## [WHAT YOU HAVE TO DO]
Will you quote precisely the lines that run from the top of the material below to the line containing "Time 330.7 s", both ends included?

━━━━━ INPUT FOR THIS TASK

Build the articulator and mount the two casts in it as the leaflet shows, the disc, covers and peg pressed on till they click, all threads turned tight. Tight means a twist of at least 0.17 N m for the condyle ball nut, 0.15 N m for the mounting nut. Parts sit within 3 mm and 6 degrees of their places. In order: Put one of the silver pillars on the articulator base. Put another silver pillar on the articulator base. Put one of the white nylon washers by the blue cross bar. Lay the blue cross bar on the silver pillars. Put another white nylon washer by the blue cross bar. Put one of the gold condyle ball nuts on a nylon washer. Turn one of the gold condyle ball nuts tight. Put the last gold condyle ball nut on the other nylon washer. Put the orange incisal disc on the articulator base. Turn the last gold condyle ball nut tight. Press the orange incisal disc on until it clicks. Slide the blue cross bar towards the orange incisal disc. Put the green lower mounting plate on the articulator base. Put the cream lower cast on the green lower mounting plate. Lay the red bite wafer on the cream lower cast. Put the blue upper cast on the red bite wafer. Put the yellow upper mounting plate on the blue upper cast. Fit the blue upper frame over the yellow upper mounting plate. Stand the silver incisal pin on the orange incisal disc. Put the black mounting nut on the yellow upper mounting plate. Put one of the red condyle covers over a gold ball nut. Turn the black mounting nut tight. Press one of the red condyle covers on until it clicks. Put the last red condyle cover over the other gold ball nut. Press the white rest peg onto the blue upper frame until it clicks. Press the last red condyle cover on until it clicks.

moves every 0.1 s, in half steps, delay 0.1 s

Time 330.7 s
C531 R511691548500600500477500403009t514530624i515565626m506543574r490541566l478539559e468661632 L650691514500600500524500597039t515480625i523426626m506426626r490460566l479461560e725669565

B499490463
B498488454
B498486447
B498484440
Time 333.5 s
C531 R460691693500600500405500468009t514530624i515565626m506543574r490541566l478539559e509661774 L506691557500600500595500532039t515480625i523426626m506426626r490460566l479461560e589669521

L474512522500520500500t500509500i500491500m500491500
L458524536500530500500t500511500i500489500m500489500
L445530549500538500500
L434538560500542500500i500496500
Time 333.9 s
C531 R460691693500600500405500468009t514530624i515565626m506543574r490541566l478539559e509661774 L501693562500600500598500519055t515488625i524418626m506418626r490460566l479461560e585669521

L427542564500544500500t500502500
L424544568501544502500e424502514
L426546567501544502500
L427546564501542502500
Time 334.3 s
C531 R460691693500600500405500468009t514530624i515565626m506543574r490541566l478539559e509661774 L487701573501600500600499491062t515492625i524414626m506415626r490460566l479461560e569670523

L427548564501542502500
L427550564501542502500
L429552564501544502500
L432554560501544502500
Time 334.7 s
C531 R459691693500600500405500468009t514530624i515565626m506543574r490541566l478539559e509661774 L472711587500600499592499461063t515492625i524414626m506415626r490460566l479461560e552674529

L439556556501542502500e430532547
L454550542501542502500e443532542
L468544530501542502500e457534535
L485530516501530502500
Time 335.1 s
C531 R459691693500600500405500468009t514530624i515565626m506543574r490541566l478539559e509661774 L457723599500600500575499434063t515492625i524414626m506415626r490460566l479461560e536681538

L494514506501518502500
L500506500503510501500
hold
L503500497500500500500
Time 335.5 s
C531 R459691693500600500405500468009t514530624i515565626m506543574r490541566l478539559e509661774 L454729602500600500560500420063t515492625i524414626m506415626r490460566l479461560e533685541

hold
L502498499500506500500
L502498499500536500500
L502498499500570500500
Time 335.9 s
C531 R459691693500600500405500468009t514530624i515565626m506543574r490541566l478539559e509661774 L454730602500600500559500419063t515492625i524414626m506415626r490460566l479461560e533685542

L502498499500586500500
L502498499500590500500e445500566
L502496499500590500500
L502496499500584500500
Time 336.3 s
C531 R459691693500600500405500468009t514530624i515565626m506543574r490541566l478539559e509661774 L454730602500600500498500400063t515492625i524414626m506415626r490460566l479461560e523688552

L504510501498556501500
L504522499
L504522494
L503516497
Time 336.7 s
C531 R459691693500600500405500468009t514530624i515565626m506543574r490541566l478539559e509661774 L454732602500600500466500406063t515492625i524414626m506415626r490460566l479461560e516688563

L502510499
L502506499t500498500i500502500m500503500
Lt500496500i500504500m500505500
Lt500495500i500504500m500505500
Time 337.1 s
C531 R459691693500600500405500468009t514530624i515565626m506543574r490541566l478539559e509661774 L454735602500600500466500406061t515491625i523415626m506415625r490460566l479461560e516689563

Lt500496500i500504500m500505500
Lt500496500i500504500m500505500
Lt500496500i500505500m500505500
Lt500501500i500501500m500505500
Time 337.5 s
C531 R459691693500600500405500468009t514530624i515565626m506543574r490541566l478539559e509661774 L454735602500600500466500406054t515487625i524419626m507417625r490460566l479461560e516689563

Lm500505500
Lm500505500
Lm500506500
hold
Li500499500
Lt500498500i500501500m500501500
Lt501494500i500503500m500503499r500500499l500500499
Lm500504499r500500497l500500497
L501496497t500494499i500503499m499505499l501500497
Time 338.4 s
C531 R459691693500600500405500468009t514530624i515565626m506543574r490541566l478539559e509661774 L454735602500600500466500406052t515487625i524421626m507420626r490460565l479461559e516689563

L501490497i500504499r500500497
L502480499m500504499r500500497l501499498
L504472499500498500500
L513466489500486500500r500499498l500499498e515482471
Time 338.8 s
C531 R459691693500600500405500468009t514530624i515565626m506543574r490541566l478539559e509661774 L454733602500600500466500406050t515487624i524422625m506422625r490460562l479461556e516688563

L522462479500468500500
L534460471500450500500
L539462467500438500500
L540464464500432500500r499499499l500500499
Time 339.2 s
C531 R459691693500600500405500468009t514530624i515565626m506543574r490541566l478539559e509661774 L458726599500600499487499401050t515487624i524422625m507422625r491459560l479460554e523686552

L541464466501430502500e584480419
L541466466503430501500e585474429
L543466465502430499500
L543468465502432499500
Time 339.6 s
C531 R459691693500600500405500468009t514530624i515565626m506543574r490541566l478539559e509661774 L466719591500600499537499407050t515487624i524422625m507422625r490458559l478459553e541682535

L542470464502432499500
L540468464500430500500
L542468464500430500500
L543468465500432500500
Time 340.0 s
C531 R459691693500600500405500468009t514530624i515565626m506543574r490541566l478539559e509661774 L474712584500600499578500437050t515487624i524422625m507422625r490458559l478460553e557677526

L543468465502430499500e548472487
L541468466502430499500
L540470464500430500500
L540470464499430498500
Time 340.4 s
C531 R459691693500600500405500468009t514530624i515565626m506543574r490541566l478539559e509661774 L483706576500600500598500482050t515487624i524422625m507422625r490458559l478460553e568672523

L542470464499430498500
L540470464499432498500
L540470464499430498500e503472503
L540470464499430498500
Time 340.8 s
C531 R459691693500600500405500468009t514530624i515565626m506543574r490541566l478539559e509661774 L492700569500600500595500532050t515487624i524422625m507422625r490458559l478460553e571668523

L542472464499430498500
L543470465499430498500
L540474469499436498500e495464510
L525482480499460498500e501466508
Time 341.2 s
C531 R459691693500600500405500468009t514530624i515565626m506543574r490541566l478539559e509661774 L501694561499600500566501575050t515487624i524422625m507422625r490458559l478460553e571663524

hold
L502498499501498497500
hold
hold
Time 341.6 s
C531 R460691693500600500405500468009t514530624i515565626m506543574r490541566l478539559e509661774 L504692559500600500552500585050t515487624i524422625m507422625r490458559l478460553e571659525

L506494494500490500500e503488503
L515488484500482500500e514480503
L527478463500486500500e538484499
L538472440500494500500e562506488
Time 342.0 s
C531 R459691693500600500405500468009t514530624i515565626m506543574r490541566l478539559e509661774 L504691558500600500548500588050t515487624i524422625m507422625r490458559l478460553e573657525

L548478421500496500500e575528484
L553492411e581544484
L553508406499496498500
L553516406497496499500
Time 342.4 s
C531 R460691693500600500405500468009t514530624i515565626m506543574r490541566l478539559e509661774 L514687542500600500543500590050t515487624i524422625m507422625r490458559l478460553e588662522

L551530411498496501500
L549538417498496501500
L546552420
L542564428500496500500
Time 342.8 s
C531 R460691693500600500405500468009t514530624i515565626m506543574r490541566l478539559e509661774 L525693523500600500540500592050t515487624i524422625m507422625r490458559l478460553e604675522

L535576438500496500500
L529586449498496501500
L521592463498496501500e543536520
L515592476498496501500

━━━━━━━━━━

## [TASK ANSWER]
Build the articulator and mount the two casts in it as the leaflet shows, the disc, covers and peg pressed on till they click, all threads turned tight. Tight means a twist of at least 0.17 N m for the condyle ball nut, 0.15 N m for the mounting nut. Parts sit within 3 mm and 6 degrees of their places. In order: Put one of the silver pillars on the articulator base. Put another silver pillar on the articulator base. Put one of the white nylon washers by the blue cross bar. Lay the blue cross bar on the silver pillars. Put another white nylon washer by the blue cross bar. Put one of the gold condyle ball nuts on a nylon washer. Turn one of the gold condyle ball nuts tight. Put the last gold condyle ball nut on the other nylon washer. Put the orange incisal disc on the articulator base. Turn the last gold condyle ball nut tight. Press the orange incisal disc on until it clicks. Slide the blue cross bar towards the orange incisal disc. Put the green lower mounting plate on the articulator base. Put the cream lower cast on the green lower mounting plate. Lay the red bite wafer on the cream lower cast. Put the blue upper cast on the red bite wafer. Put the yellow upper mounting plate on the blue upper cast. Fit the blue upper frame over the yellow upper mounting plate. Stand the silver incisal pin on the orange incisal disc. Put the black mounting nut on the yellow upper mounting plate. Put one of the red condyle covers over a gold ball nut. Turn the black mounting nut tight. Press one of the red condyle covers on until it clicks. Put the last red condyle cover over the other gold ball nut. Press the white rest peg onto the blue upper frame until it clicks. Press the last red condyle cover on until it clicks.

moves every 0.1 s, in half steps, delay 0.1 s

Time 330.7 s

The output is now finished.